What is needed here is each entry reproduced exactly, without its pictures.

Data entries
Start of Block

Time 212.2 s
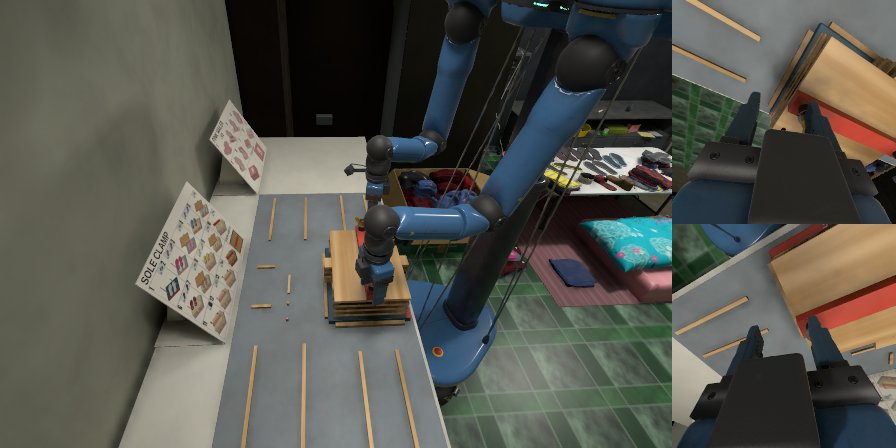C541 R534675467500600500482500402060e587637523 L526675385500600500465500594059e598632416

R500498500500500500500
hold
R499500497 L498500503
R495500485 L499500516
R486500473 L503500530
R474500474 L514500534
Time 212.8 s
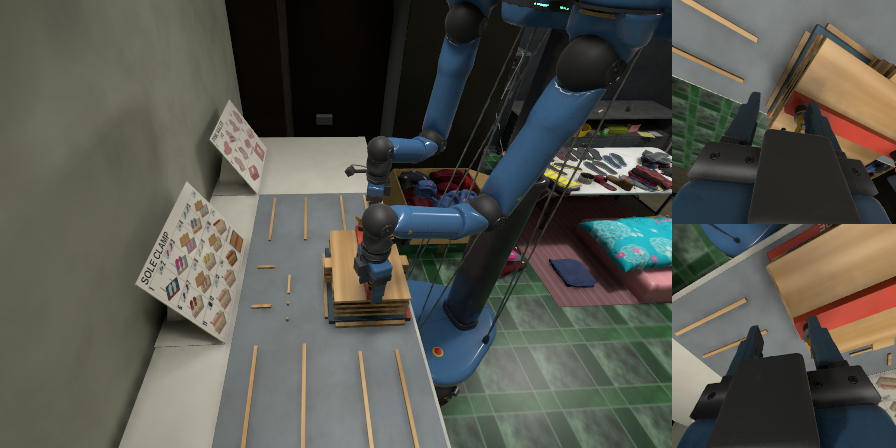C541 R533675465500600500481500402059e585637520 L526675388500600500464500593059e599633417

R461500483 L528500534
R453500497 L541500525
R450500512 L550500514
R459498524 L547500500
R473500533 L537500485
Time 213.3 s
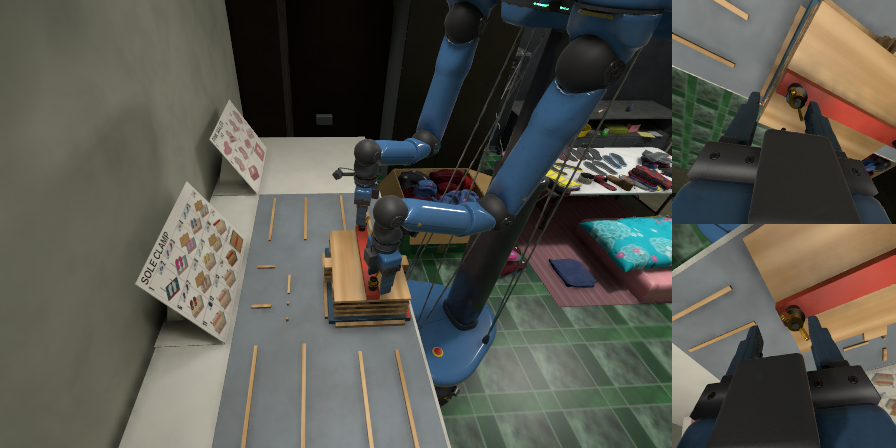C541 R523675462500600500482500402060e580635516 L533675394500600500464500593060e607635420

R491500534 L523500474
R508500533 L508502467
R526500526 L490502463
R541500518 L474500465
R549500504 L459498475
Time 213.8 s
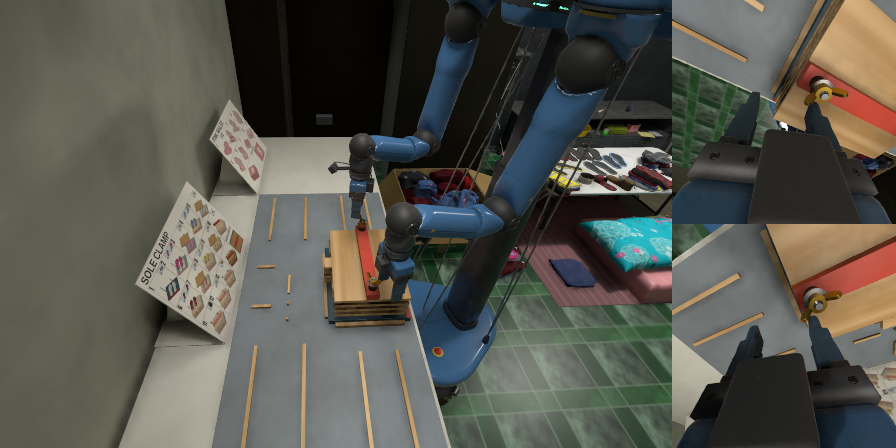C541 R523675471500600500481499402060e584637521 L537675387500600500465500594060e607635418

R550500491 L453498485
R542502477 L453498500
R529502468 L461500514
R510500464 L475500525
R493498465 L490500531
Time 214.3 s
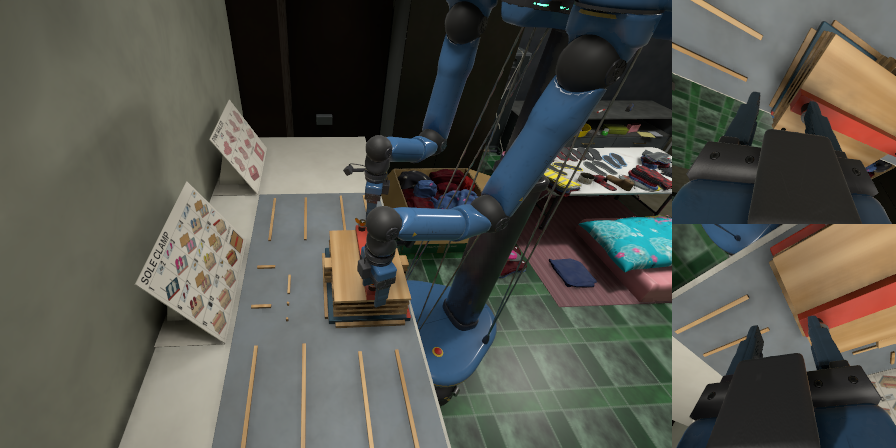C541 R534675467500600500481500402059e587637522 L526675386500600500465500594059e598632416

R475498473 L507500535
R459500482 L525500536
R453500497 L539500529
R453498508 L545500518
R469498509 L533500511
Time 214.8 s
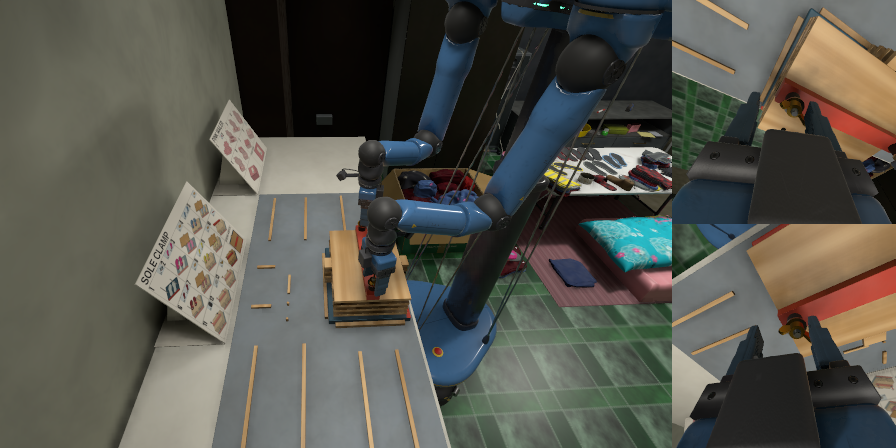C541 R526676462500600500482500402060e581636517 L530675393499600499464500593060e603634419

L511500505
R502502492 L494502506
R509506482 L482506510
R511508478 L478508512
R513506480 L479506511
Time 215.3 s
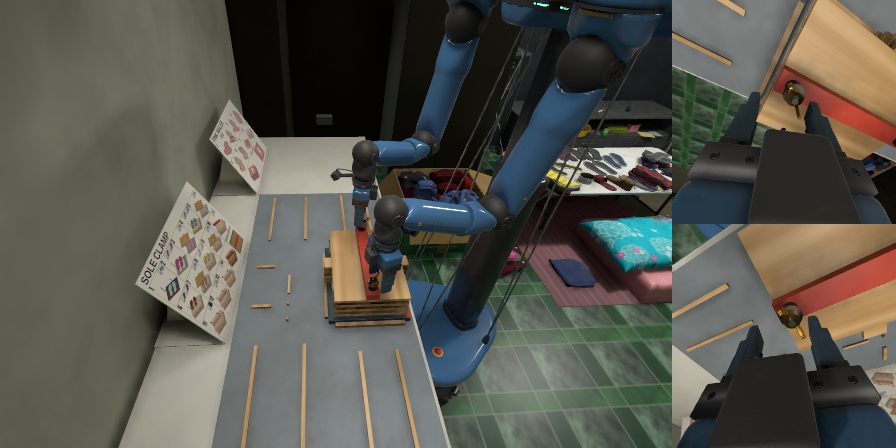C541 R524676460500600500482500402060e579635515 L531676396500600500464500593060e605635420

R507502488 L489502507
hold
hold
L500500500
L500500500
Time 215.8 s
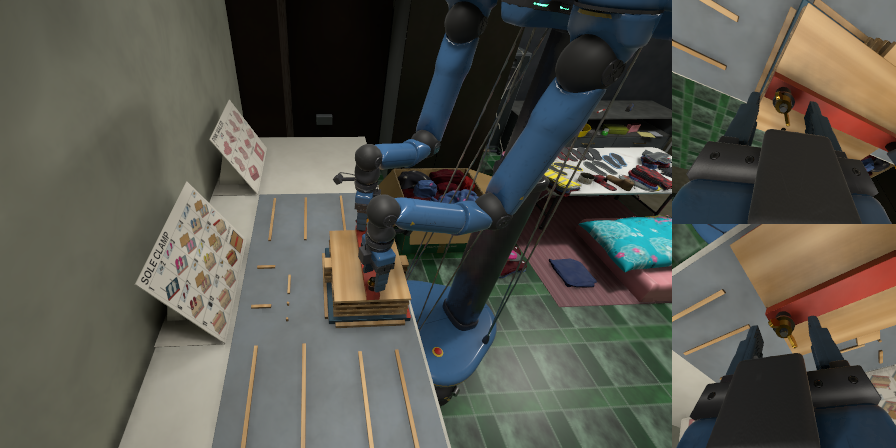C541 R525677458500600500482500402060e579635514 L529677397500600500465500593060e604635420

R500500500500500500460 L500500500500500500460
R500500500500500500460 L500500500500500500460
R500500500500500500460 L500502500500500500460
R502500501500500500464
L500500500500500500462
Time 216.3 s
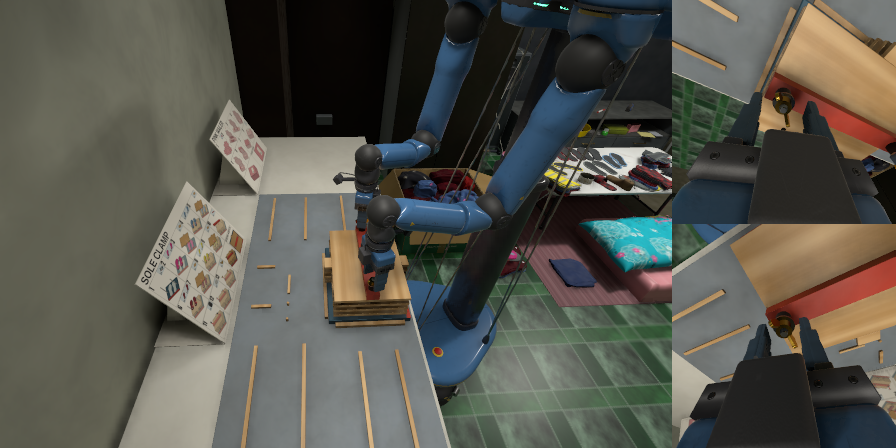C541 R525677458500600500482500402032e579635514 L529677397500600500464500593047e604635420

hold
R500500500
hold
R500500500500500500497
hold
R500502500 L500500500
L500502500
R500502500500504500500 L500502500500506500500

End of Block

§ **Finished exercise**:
Time 212.2 s
C541 R534675467500600500482500402060e587637523 L526675385500600500465500594059e598632416

R500498500500500500500
hold
R499500497 L498500503
R495500485 L499500516
R486500473 L503500530
R474500474 L514500534
Time 212.8 s
C541 R533675465500600500481500402059e585637520 L526675388500600500464500593059e599633417

R461500483 L528500534
R453500497 L541500525
R450500512 L550500514
R459498524 L547500500
R473500533 L537500485
Time 213.3 s
C541 R523675462500600500482500402060e580635516 L533675394500600500464500593060e607635420

R491500534 L523500474
R508500533 L508502467
R526500526 L490502463
R541500518 L474500465
R549500504 L459498475
Time 213.8 s
C541 R523675471500600500481499402060e584637521 L537675387500600500465500594060e607635418

R550500491 L453498485
R542502477 L453498500
R529502468 L461500514
R510500464 L475500525
R493498465 L490500531
Time 214.3 s
C541 R534675467500600500481500402059e587637522 L526675386500600500465500594059e598632416

R475498473 L507500535
R459500482 L525500536
R453500497 L539500529
R453498508 L545500518
R469498509 L533500511
Time 214.8 s
C541 R526676462500600500482500402060e581636517 L530675393499600499464500593060e603634419

L511500505
R502502492 L494502506
R509506482 L482506510
R511508478 L478508512
R513506480 L479506511
Time 215.3 s
C541 R524676460500600500482500402060e579635515 L531676396500600500464500593060e605635420

R507502488 L489502507
hold
hold
L500500500
L500500500
Time 215.8 s
C541 R525677458500600500482500402060e579635514 L529677397500600500465500593060e604635420

R500500500500500500460 L500500500500500500460
R500500500500500500460 L500500500500500500460
R500500500500500500460 L500502500500500500460
R502500501500500500464
L500500500500500500462
Time 216.3 s
C541 R525677458500600500482500402032e579635514 L529677397500600500464500593047e604635420

hold
R500500500
hold
R500500500500500500497
hold
R500502500 L500500500
L500502500
R500502500500504500500 L500502500500506500500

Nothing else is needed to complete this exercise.